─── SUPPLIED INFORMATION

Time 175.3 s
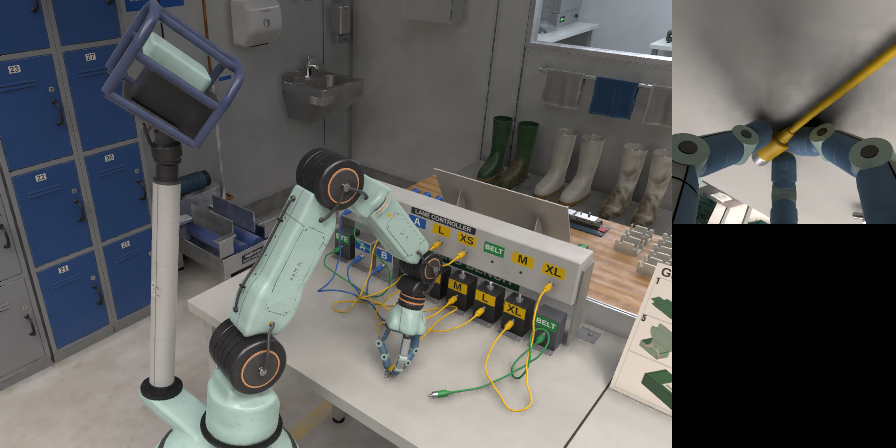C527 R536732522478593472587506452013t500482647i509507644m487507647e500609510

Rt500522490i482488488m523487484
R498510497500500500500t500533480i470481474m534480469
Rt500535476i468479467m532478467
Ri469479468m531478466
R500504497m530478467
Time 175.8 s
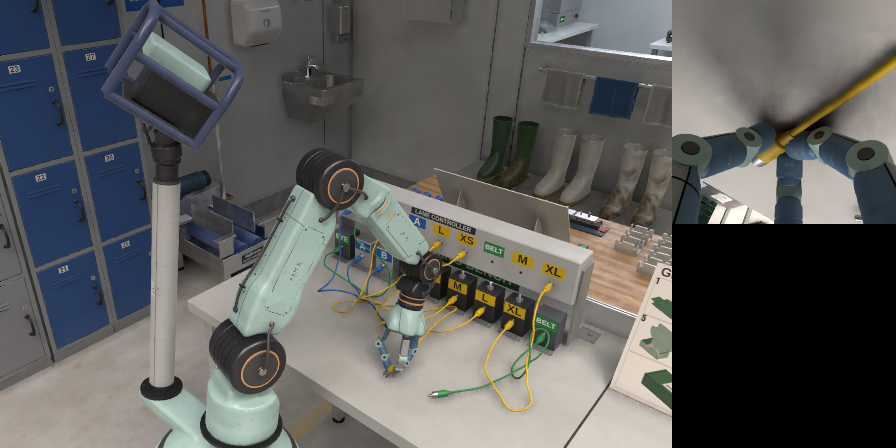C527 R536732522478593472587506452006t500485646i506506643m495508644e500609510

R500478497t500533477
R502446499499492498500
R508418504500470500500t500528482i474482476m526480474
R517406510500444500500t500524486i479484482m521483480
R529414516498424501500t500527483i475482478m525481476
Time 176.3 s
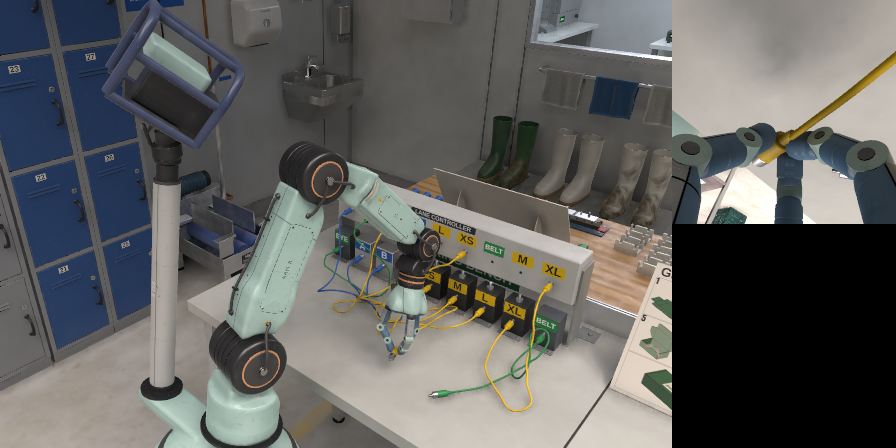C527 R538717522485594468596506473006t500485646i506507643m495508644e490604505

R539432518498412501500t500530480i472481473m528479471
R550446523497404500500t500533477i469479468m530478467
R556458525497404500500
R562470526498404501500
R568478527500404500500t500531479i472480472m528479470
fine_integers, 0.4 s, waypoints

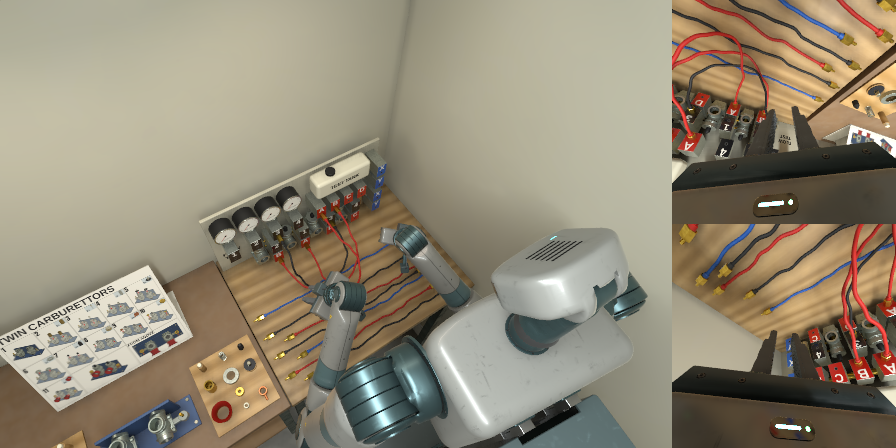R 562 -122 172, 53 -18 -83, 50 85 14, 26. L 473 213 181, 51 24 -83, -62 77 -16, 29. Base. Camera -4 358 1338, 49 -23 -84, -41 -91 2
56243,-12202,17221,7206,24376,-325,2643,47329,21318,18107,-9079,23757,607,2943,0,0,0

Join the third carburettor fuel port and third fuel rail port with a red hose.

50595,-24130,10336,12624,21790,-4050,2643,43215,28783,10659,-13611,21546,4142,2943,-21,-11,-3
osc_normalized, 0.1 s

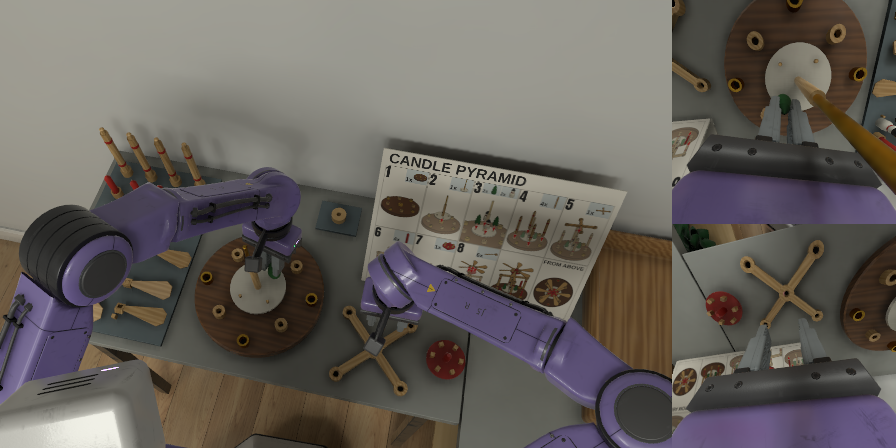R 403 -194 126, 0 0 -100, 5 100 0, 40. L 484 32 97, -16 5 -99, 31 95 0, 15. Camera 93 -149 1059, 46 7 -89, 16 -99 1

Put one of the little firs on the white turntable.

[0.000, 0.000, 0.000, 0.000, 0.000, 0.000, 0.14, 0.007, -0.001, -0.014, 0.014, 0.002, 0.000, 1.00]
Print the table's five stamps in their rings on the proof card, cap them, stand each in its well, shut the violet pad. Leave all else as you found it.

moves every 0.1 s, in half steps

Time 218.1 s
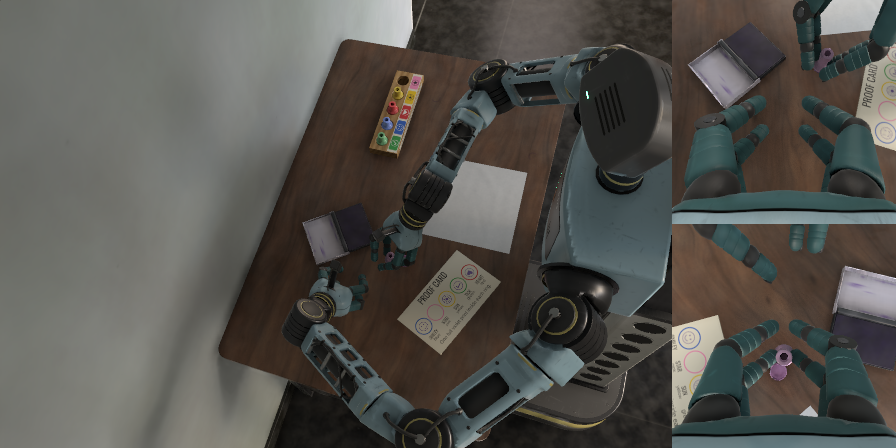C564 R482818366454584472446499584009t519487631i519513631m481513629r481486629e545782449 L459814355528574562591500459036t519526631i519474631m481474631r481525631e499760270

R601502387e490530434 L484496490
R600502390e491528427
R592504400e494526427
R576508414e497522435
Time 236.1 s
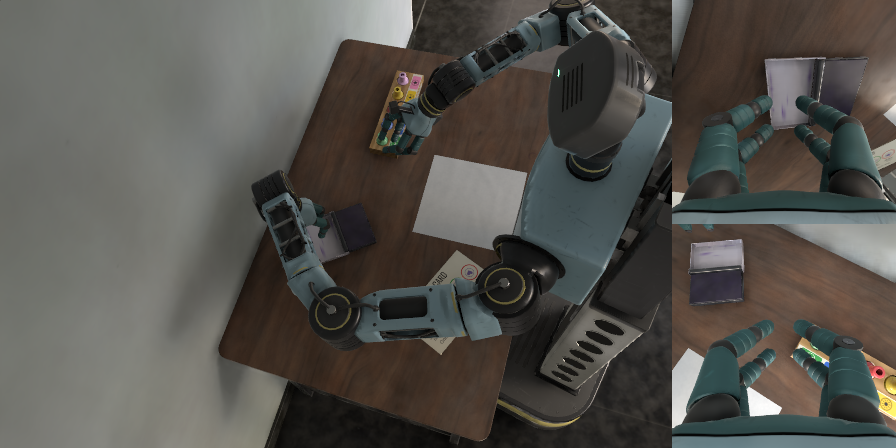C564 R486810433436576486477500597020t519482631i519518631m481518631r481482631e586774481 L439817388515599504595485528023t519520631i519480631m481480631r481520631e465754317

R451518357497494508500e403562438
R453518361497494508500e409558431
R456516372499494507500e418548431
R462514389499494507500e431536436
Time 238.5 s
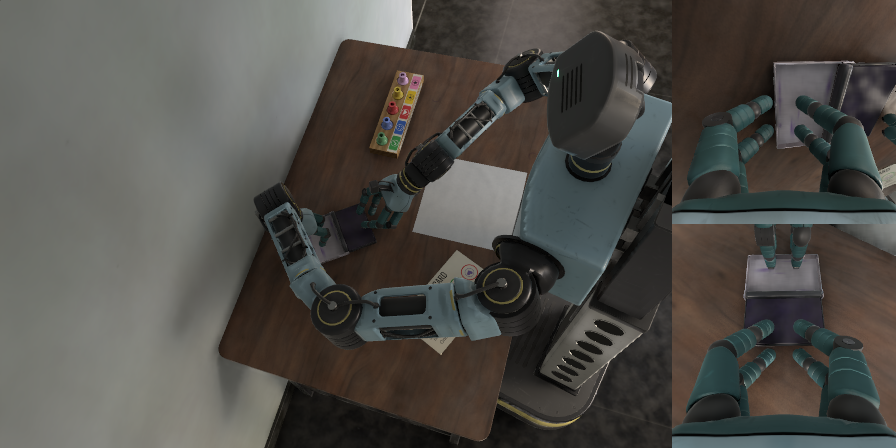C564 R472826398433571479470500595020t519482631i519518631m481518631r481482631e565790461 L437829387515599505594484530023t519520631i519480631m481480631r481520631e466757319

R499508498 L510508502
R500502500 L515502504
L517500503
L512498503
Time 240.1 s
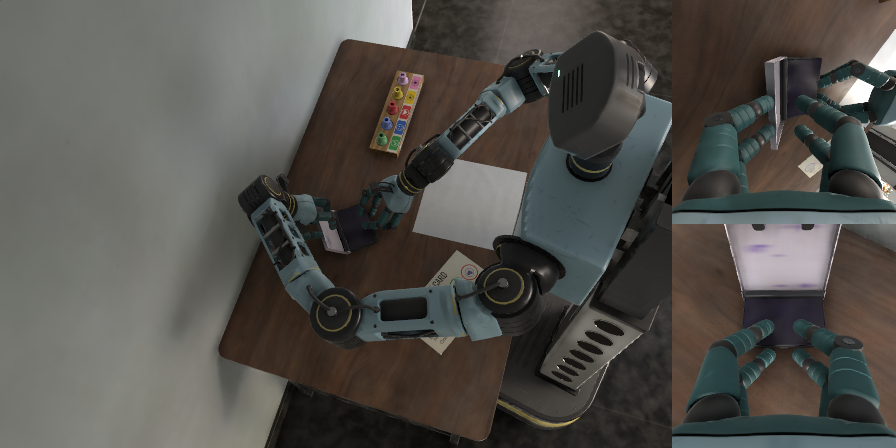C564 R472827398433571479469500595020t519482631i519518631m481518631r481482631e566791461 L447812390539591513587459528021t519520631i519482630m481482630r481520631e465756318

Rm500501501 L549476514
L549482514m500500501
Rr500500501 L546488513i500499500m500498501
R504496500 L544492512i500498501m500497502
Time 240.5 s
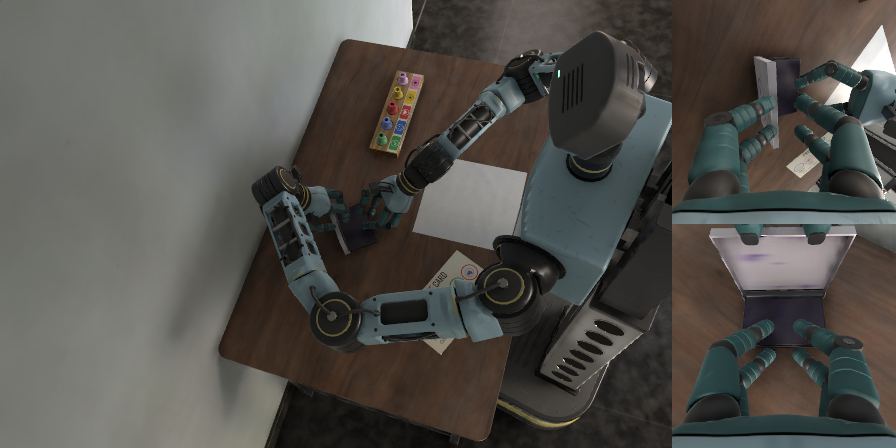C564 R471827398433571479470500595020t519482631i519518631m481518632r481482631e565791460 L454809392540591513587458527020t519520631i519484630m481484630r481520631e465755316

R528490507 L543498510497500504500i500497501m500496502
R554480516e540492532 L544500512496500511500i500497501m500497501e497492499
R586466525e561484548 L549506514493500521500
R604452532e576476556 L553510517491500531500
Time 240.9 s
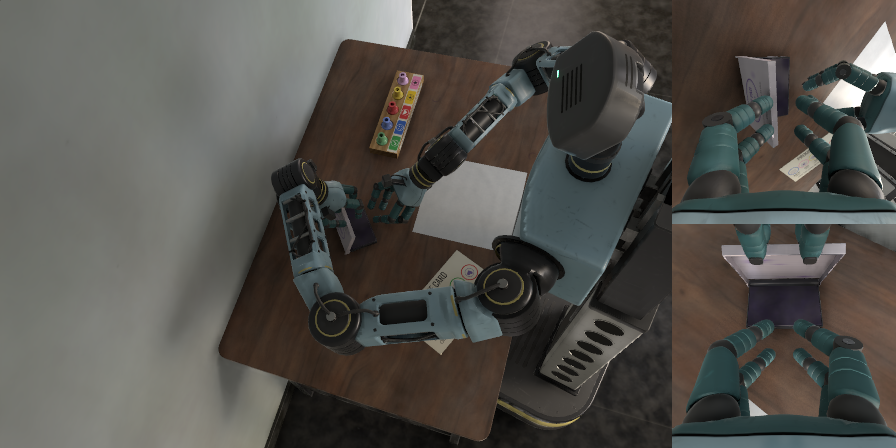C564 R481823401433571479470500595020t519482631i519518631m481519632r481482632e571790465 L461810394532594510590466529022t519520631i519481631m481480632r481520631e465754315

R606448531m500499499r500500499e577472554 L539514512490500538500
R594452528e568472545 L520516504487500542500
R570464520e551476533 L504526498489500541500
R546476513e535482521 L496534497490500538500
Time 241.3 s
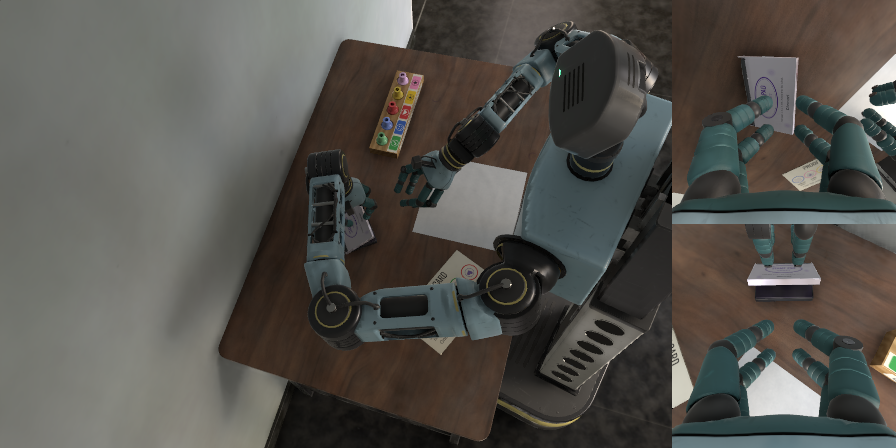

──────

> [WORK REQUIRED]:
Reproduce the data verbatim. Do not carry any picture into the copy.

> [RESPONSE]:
Time 175.3 s
C527 R536732522478593472587506452013t500482647i509507644m487507647e500609510

Rt500522490i482488488m523487484
R498510497500500500500t500533480i470481474m534480469
Rt500535476i468479467m532478467
Ri469479468m531478466
R500504497m530478467
Time 175.8 s
C527 R536732522478593472587506452006t500485646i506506643m495508644e500609510

R500478497t500533477
R502446499499492498500
R508418504500470500500t500528482i474482476m526480474
R517406510500444500500t500524486i479484482m521483480
R529414516498424501500t500527483i475482478m525481476
Time 176.3 s
C527 R538717522485594468596506473006t500485646i506507643m495508644e490604505

R539432518498412501500t500530480i472481473m528479471
R550446523497404500500t500533477i469479468m530478467
R556458525497404500500
R562470526498404501500
R568478527500404500500t500531479i472480472m528479470
fine_integers, 0.4 s, waypoints

R 562 -122 172, 53 -18 -83, 50 85 14, 26. L 473 213 181, 51 24 -83, -62 77 -16, 29. Base. Camera -4 358 1338, 49 -23 -84, -41 -91 2
56243,-12202,17221,7206,24376,-325,2643,47329,21318,18107,-9079,23757,607,2943,0,0,0

Join the third carburettor fuel port and third fuel rail port with a red hose.

50595,-24130,10336,12624,21790,-4050,2643,43215,28783,10659,-13611,21546,4142,2943,-21,-11,-3
osc_normalized, 0.1 s

R 403 -194 126, 0 0 -100, 5 100 0, 40. L 484 32 97, -16 5 -99, 31 95 0, 15. Camera 93 -149 1059, 46 7 -89, 16 -99 1

Put one of the little firs on the white turntable.

[0.000, 0.000, 0.000, 0.000, 0.000, 0.000, 0.14, 0.007, -0.001, -0.014, 0.014, 0.002, 0.000, 1.00]
Print the table's five stamps in their rings on the proof card, cap them, stand each in its well, shut the violet pad. Leave all else as you found it.

moves every 0.1 s, in half steps

Time 218.1 s
C564 R482818366454584472446499584009t519487631i519513631m481513629r481486629e545782449 L459814355528574562591500459036t519526631i519474631m481474631r481525631e499760270

R601502387e490530434 L484496490
R600502390e491528427
R592504400e494526427
R576508414e497522435
Time 236.1 s
C564 R486810433436576486477500597020t519482631i519518631m481518631r481482631e586774481 L439817388515599504595485528023t519520631i519480631m481480631r481520631e465754317

R451518357497494508500e403562438
R453518361497494508500e409558431
R456516372499494507500e418548431
R462514389499494507500e431536436
Time 238.5 s
C564 R472826398433571479470500595020t519482631i519518631m481518631r481482631e565790461 L437829387515599505594484530023t519520631i519480631m481480631r481520631e466757319

R499508498 L510508502
R500502500 L515502504
L517500503
L512498503
Time 240.1 s
C564 R472827398433571479469500595020t519482631i519518631m481518631r481482631e566791461 L447812390539591513587459528021t519520631i519482630m481482630r481520631e465756318

Rm500501501 L549476514
L549482514m500500501
Rr500500501 L546488513i500499500m500498501
R504496500 L544492512i500498501m500497502
Time 240.5 s
C564 R471827398433571479470500595020t519482631i519518631m481518632r481482631e565791460 L454809392540591513587458527020t519520631i519484630m481484630r481520631e465755316

R528490507 L543498510497500504500i500497501m500496502
R554480516e540492532 L544500512496500511500i500497501m500497501e497492499
R586466525e561484548 L549506514493500521500
R604452532e576476556 L553510517491500531500
Time 240.9 s
C564 R481823401433571479470500595020t519482631i519518631m481519632r481482632e571790465 L461810394532594510590466529022t519520631i519481631m481480632r481520631e465754315

R606448531m500499499r500500499e577472554 L539514512490500538500
R594452528e568472545 L520516504487500542500
R570464520e551476533 L504526498489500541500
R546476513e535482521 L496534497490500538500
Time 241.3 s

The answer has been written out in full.